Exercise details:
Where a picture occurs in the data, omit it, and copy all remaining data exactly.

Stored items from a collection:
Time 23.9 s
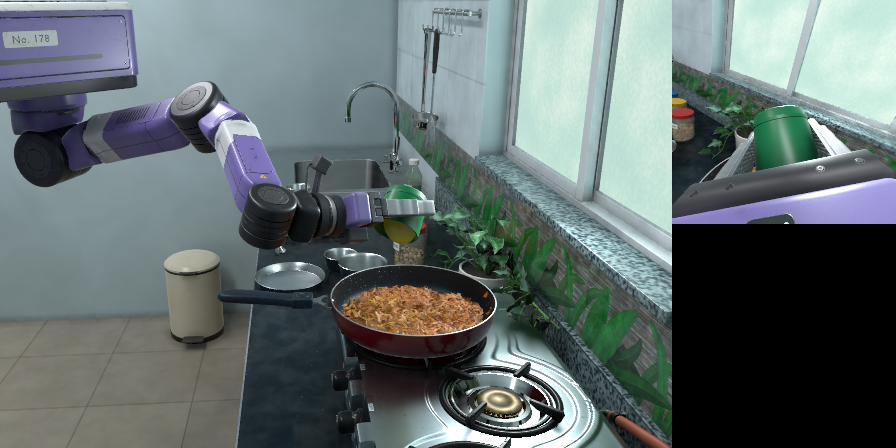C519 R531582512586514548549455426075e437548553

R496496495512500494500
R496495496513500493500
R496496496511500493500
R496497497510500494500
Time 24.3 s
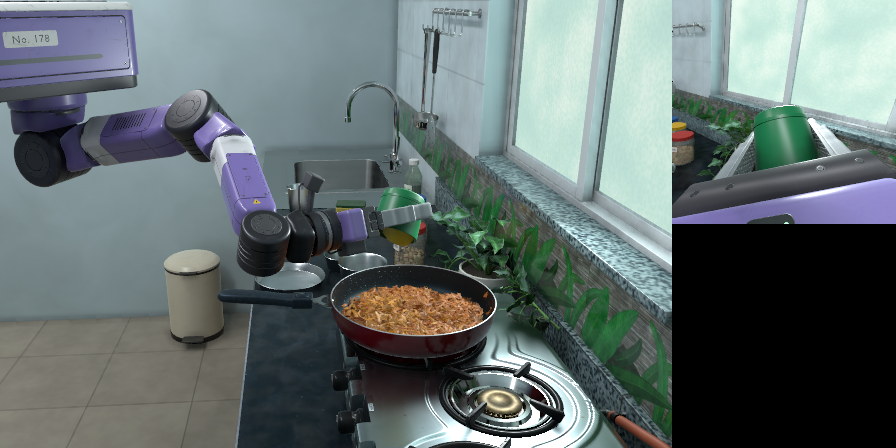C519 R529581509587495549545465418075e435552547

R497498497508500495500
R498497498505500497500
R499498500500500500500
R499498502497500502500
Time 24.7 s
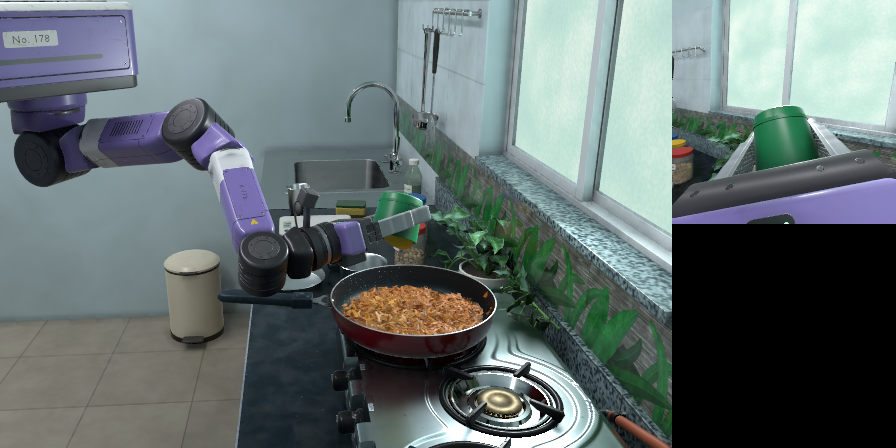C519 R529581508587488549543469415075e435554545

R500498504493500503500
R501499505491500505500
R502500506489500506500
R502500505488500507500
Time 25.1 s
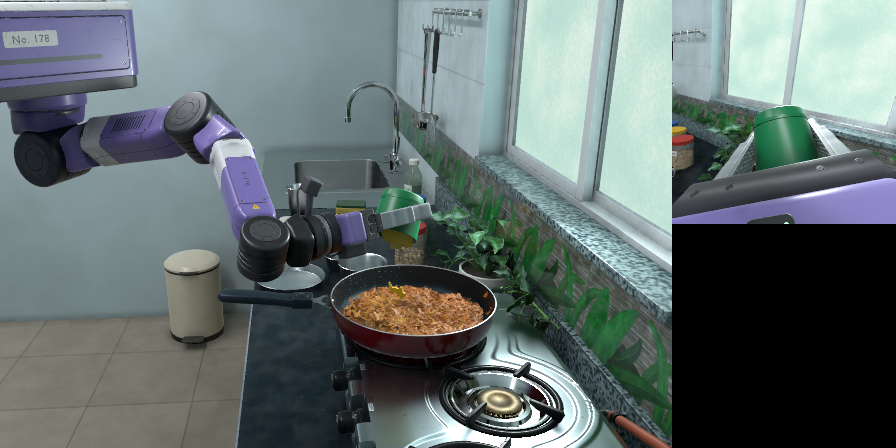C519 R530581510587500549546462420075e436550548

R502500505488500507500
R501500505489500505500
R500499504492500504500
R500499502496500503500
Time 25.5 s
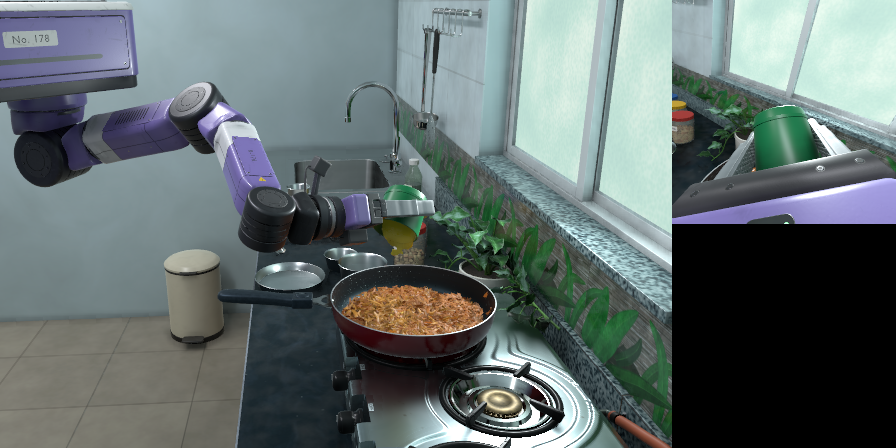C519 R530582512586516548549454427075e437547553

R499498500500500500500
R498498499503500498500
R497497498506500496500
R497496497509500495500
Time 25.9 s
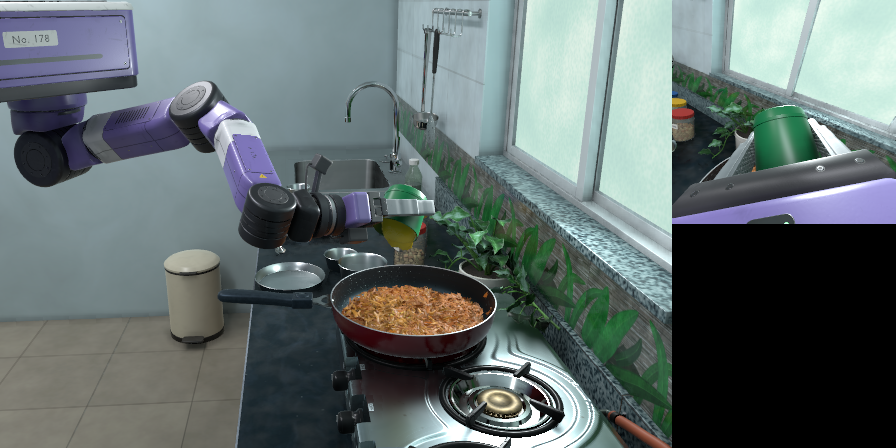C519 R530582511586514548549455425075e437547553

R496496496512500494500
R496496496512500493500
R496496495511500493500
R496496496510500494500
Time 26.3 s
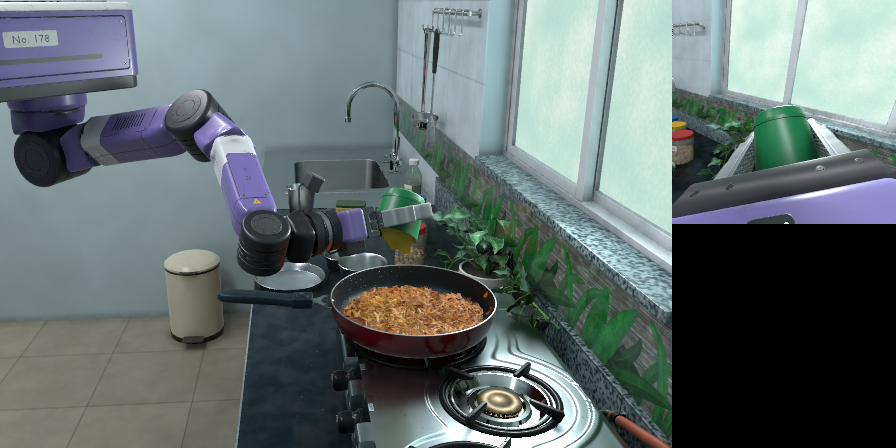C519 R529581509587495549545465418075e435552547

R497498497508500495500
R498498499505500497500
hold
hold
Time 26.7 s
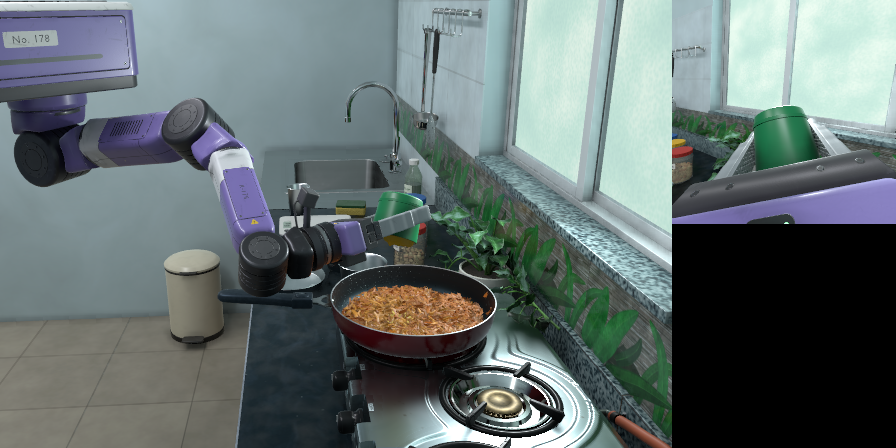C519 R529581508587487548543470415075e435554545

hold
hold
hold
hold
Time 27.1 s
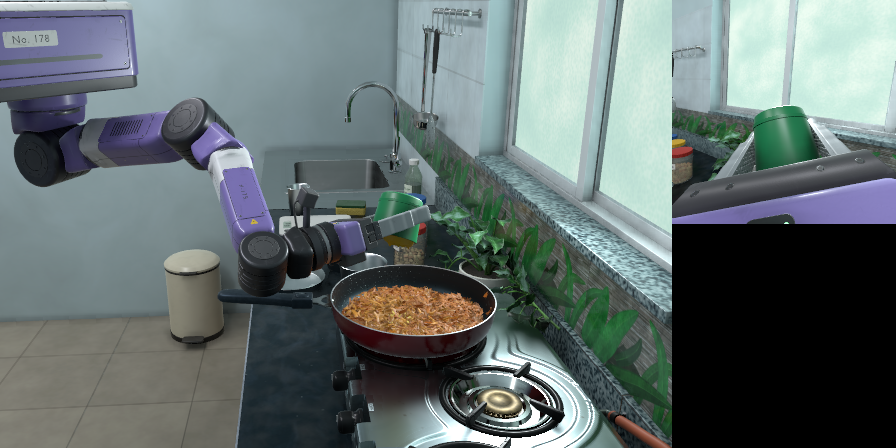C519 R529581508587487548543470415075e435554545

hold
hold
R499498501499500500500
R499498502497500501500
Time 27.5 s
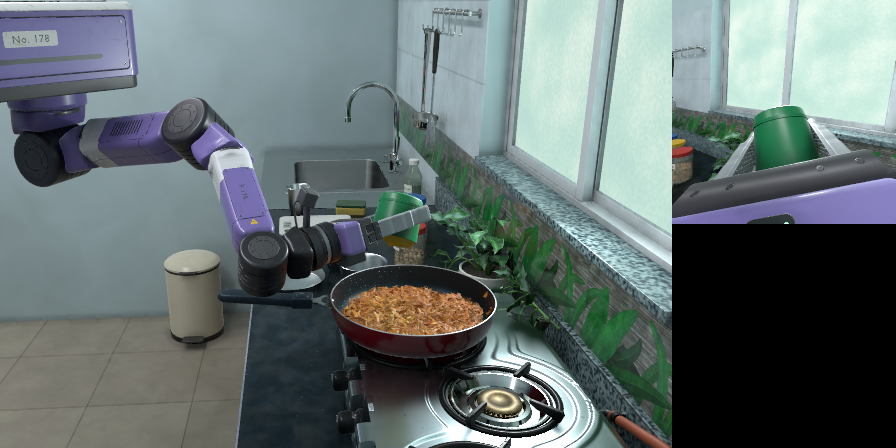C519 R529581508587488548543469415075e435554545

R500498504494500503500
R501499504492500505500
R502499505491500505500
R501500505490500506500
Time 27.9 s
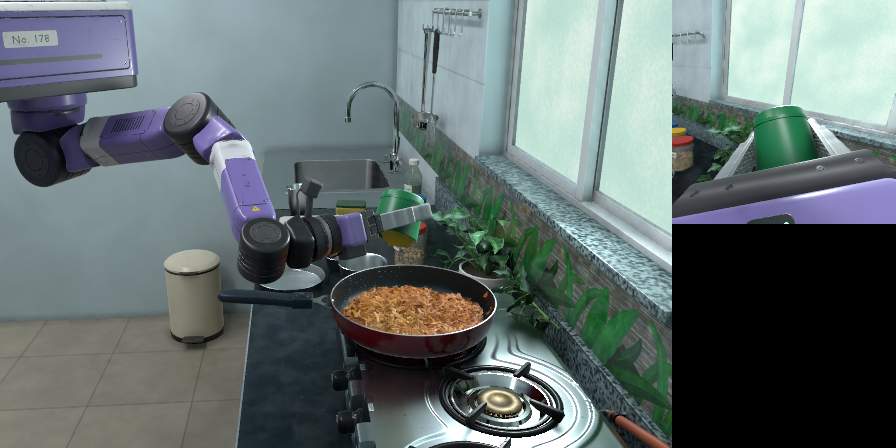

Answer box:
Time 23.9 s
C519 R531582512586514548549455426075e437548553

R496496495512500494500
R496495496513500493500
R496496496511500493500
R496497497510500494500
Time 24.3 s
C519 R529581509587495549545465418075e435552547

R497498497508500495500
R498497498505500497500
R499498500500500500500
R499498502497500502500
Time 24.7 s
C519 R529581508587488549543469415075e435554545

R500498504493500503500
R501499505491500505500
R502500506489500506500
R502500505488500507500
Time 25.1 s
C519 R530581510587500549546462420075e436550548

R502500505488500507500
R501500505489500505500
R500499504492500504500
R500499502496500503500
Time 25.5 s
C519 R530582512586516548549454427075e437547553

R499498500500500500500
R498498499503500498500
R497497498506500496500
R497496497509500495500
Time 25.9 s
C519 R530582511586514548549455425075e437547553

R496496496512500494500
R496496496512500493500
R496496495511500493500
R496496496510500494500
Time 26.3 s
C519 R529581509587495549545465418075e435552547

R497498497508500495500
R498498499505500497500
hold
hold
Time 26.7 s
C519 R529581508587487548543470415075e435554545

hold
hold
hold
hold
Time 27.1 s
C519 R529581508587487548543470415075e435554545

hold
hold
R499498501499500500500
R499498502497500501500
Time 27.5 s
C519 R529581508587488548543469415075e435554545

R500498504494500503500
R501499504492500505500
R502499505491500505500
R501500505490500506500
Time 27.9 s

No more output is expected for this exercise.